Was viele Markenverantwortliche falsch verstehen: Gen Z will keine "coolen" Marken – sie will Marken, die ihre Werte verkörpern und ihre Sprache sprechen, ohne sich anzubiedern.

Der Weg zur kulturellen Einbettung: drei Ansätze mit echter Durchschlagskraft

In meinem Berateralltag beobachte ich immer wieder drei Methoden, die nachweislich funktionieren:

1. Kulturelles Zuhören als Marken-DNA verankern. Die Kunst des kulturellen Zuhörens geht weit über klassisches Social Media Monitoring hinaus. Ein kanalübergreifendes Frühwarnsystem für aufkommende Trends, Conversational Insights und Audience Signals muss etabliert werden und die gewonnenen Erkenntnisse werden dabei nicht nur für Kampagnen genutzt, sondern fließen systematisch in die gesamte Kommunikationsstrategie ein. Es bedeutet, jeden Berührungspunkt mit der Zielgruppe als Lernmoment zu begreifen und kontinuierlich Erkenntnisse in alle Unternehmensbereiche zu transportieren.

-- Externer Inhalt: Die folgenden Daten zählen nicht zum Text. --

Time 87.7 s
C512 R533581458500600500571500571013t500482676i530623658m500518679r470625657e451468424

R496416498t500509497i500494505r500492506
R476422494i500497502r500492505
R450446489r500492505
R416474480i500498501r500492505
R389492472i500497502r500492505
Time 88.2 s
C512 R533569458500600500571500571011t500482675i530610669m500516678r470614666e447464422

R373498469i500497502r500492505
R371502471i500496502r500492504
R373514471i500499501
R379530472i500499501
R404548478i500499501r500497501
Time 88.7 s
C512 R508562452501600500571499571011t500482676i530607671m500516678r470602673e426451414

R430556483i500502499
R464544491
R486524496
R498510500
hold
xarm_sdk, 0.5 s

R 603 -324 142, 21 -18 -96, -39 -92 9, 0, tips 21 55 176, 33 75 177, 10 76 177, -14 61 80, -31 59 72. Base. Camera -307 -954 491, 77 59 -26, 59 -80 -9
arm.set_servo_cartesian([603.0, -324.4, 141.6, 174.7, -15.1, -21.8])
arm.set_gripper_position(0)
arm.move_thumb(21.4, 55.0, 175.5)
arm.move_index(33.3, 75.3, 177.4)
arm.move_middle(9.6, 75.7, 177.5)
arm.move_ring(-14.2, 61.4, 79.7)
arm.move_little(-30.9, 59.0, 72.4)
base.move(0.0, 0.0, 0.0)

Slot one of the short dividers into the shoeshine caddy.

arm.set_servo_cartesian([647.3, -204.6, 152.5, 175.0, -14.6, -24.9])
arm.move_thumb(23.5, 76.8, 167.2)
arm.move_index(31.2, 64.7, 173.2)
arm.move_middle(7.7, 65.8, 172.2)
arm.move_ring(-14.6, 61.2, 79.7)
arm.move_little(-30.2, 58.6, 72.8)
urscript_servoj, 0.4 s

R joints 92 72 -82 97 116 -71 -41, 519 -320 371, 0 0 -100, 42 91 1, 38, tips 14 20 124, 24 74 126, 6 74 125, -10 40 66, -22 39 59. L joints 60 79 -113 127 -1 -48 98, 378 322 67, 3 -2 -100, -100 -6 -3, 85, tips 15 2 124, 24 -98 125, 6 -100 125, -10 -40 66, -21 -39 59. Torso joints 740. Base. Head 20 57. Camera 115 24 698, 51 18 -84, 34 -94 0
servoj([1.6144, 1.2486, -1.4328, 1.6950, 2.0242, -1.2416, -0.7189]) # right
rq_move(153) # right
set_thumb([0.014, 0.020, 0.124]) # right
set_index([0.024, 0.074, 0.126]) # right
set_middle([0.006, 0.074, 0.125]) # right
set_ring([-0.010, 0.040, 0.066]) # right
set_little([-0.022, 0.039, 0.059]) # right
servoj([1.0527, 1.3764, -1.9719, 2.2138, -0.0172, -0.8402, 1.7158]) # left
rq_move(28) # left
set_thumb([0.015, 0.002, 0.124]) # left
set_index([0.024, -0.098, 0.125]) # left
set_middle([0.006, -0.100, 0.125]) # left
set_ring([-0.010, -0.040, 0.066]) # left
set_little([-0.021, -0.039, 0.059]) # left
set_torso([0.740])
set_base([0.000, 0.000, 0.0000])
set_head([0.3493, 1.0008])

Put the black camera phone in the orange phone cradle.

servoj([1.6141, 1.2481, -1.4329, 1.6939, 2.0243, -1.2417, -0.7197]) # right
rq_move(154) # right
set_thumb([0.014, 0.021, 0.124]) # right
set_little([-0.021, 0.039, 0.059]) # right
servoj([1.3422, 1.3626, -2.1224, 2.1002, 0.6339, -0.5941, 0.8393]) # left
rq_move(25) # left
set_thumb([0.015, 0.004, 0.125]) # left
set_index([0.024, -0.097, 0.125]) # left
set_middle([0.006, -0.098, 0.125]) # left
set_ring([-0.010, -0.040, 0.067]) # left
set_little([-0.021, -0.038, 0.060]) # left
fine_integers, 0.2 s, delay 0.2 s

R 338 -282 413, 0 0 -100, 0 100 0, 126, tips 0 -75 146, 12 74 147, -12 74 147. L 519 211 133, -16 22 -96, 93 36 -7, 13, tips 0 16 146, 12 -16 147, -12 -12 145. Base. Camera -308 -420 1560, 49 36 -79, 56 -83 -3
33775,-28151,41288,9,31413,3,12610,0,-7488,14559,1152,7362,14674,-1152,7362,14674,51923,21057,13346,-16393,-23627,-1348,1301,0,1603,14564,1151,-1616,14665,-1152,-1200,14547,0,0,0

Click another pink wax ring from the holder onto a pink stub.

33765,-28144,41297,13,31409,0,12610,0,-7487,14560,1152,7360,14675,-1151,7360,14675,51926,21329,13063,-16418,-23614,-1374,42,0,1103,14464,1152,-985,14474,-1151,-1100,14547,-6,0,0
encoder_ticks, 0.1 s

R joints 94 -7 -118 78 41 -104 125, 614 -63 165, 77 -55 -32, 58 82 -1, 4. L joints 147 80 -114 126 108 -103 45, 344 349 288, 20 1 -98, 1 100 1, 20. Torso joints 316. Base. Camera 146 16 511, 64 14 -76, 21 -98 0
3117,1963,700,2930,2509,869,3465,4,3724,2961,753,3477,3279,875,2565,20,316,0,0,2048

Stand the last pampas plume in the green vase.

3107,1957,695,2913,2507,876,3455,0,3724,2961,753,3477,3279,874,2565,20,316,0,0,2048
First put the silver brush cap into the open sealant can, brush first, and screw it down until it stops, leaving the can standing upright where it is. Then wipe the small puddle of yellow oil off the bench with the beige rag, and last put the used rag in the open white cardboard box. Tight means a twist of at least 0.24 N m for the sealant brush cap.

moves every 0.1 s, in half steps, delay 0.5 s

2. Von der Kampagnenlogik zur kulturellen Beteiligung. Die traditionelle Kampagnenlogik – planen, ausrollen, messen, wiederholen – funktioniert bei der Gen Z nicht mehr. Stattdessen geht es um kontinuierliche kulturelle Teilhabe. Dies bedeutet:

  • Die Schaffung von Räumen, in denen die Zielgruppe sich ausdrücken kann
  • Die aktive Unterstützung kultureller Bewegungen, die zur Marke passen
  • Der Mut, vom starren Marketingkalender abzuweichen, um auf kulturelle Momente zu reagieren

Kulturelle Beteiligung zeigt sich beispielsweise, wenn Marken zu aktiven Plattformen werden – wie etwa Adidas mit seinen Creator Studios, die lokalen Künstlern Raum geben, oder, wenn eine Marke wie die BVG mit ihrer Ticketkooperation mit Sneakerproduzenten unerwartet zur Protagonistin in der Streetwear-Szene wird. Diese Form der Beteiligung ist laut der Amazon Ads Studie "From Ads to Zeitgeist" besonders effektiv: So wünschen sich 70% der erwachsenen Verbraucher der Gen Z ein besseres Zugehörigkeitsgefühl und eine Community und 65% geben an, dass Marken diese gemeinsamen Erlebnisse schaffen können.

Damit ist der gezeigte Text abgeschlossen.